The vertical dimension details are shown in Figure 5.  Note that in this simple illustration the middle of the stackup is ‘empty’, there are no other layers there. In a realistic multi-layer printed circuit board of this thickness we would see multiple layers occupying the center of the board stackup. However, if there is no electrical connection from the other layers to any of these vias, those layers will have only a slight capacitive loading effect, increasing the propagation delay and lowering the average via impedance, but will not alter the resonance effect much more. Note also that this simulation problem is not well localized because there is no direct connection inside the structure between the plane layers in the top and bottom; the connection is left to the boundary conditions used by the simulator.

Figure 3.:  3D geometry view of a signal via pair with a non-driven through-hole.

Figure 4: Material definitions.

Figure 5: Vertical stackup dimensions.

We simulate this very simple structure in a 3D solver, with ports 1 and 3 attached to the left via top and bottom connections and ports 2 and 4 attached to the right side via top and bottom connections. The short horizontal lead-in traces are approximately 50 ohms in impedance. The input reflection (S11) at Port 1, the main signal transfer (S31), near-end crosstalk (S21) and far-end crosstalk (S41) are plotted in Figure 6.

Up to about 10 GHz, things look reasonably good: the loss in the main path is fairly minimal (the actual value is -0.25 dB at 10 GHz), though the reflection gets above -20 dB beyond 4.5 GHz, which is due to the simple fact that these vias have not been optimized for reflection. The crosstalk terms are approximately 20 dB below the reflection.

However, at and near 13 GHz, the behavior becomes very bad: there is a sharp dip in the transfer function (S31, red trace) and there is a very big peak in both crosstalk terms (S21, green trace and S41, black trace). The frequency of the notch and crosstalk peak, 13 GHz, corresponds to the quarter-wave resonance of the non-driven via stub. The vertical length of the stub is 106.5 mils, and since most of this length goes through the core material, we can use Dk = 3.8 for the dielectric constant surrounding the via. The corresponding unloaded propagation delay is 17.6 ps, which gives us a first-cut estimate for the quarter-wave resonance of the via stub as 1/(4*tpd) = 24.2 GHz. The difference between the calculated 24.2 GHz and simulated 13GHz is due to the electrical loading of pads and plane antipads.
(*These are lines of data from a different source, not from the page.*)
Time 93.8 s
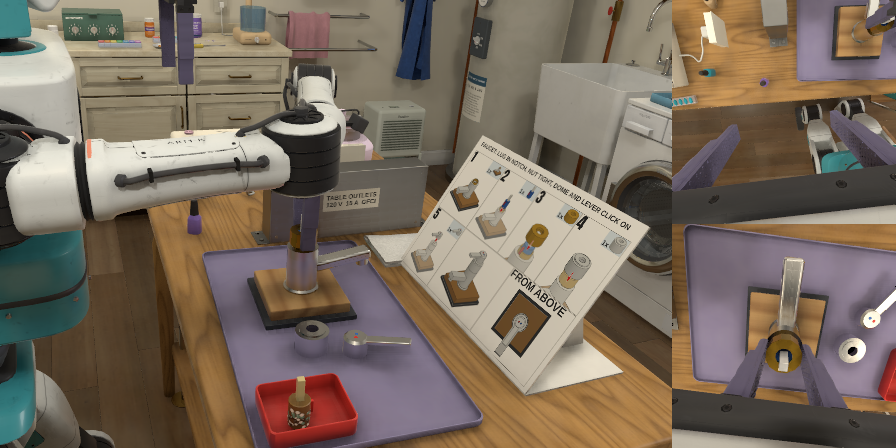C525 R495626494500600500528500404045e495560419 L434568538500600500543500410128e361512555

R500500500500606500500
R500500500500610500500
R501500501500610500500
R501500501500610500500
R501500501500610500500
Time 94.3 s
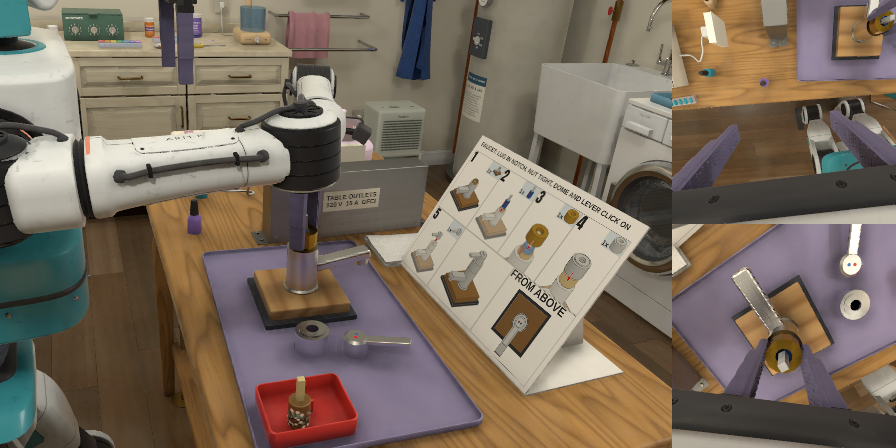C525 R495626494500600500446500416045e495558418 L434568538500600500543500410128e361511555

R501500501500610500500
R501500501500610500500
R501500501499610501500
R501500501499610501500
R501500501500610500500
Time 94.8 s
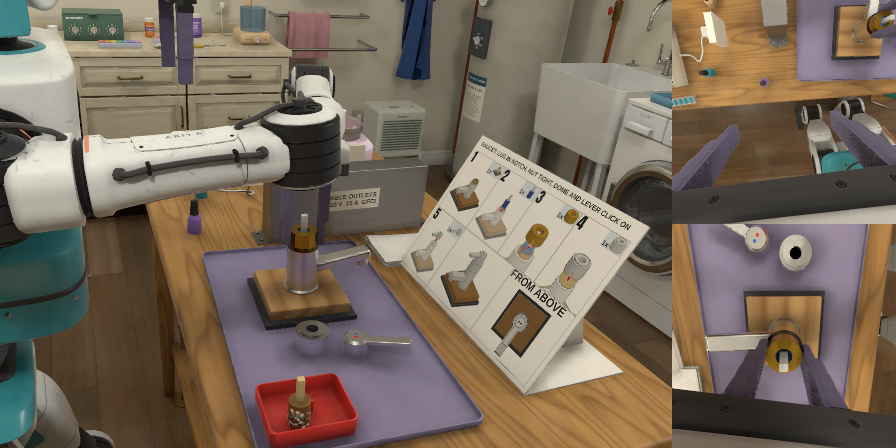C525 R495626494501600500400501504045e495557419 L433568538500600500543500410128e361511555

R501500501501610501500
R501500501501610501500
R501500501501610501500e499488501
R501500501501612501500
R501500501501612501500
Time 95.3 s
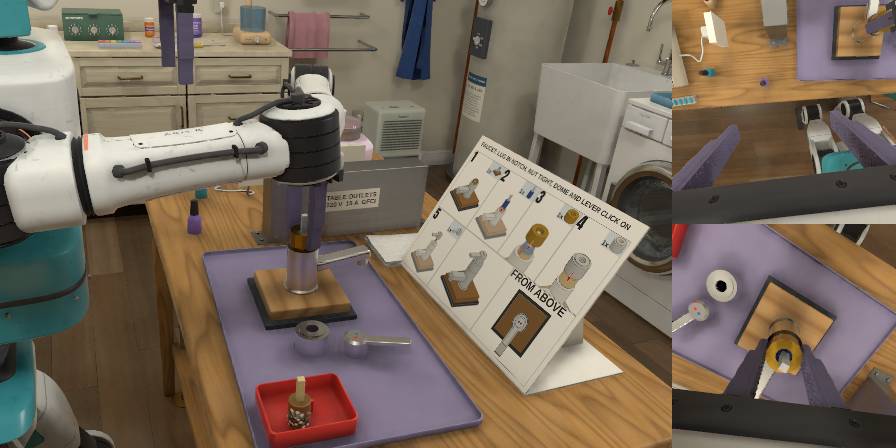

Figure 6: S parameters of a via pair with a nearby power via stub.

The corresponding time-domain response is shown in Figure 7. The input TDR and through TDT responses are clipped on the vertical axis to allow us to see the crosstalk waveforms with better vertical resolution. There is a ringing on the quiet via with very low damping. Note that the near-end and far-end waveforms are very close to opposite phase.
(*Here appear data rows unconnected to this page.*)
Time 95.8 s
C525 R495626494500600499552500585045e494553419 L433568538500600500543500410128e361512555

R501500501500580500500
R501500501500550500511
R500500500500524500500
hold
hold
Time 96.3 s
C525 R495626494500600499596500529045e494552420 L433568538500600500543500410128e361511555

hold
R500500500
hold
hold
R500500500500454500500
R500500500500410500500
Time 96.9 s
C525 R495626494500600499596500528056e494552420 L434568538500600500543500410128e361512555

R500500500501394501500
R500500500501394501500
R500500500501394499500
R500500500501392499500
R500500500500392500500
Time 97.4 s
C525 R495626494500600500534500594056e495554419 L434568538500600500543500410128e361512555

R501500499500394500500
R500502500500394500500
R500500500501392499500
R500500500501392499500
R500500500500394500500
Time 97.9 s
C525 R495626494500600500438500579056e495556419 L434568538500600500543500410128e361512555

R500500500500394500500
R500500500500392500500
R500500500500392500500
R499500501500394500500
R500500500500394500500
Figure 7: Time-domain response of the structure shown in Figures 3 through 6.

The solution to this potential problem is the same as for via stubs in the signal path: when they create problems, we need to eliminate them or need to push their resonance frequencies out of the sensitive frequency range either by backdrilling or by using blind or buried vias, or simply by moving them further away from sensitive signals.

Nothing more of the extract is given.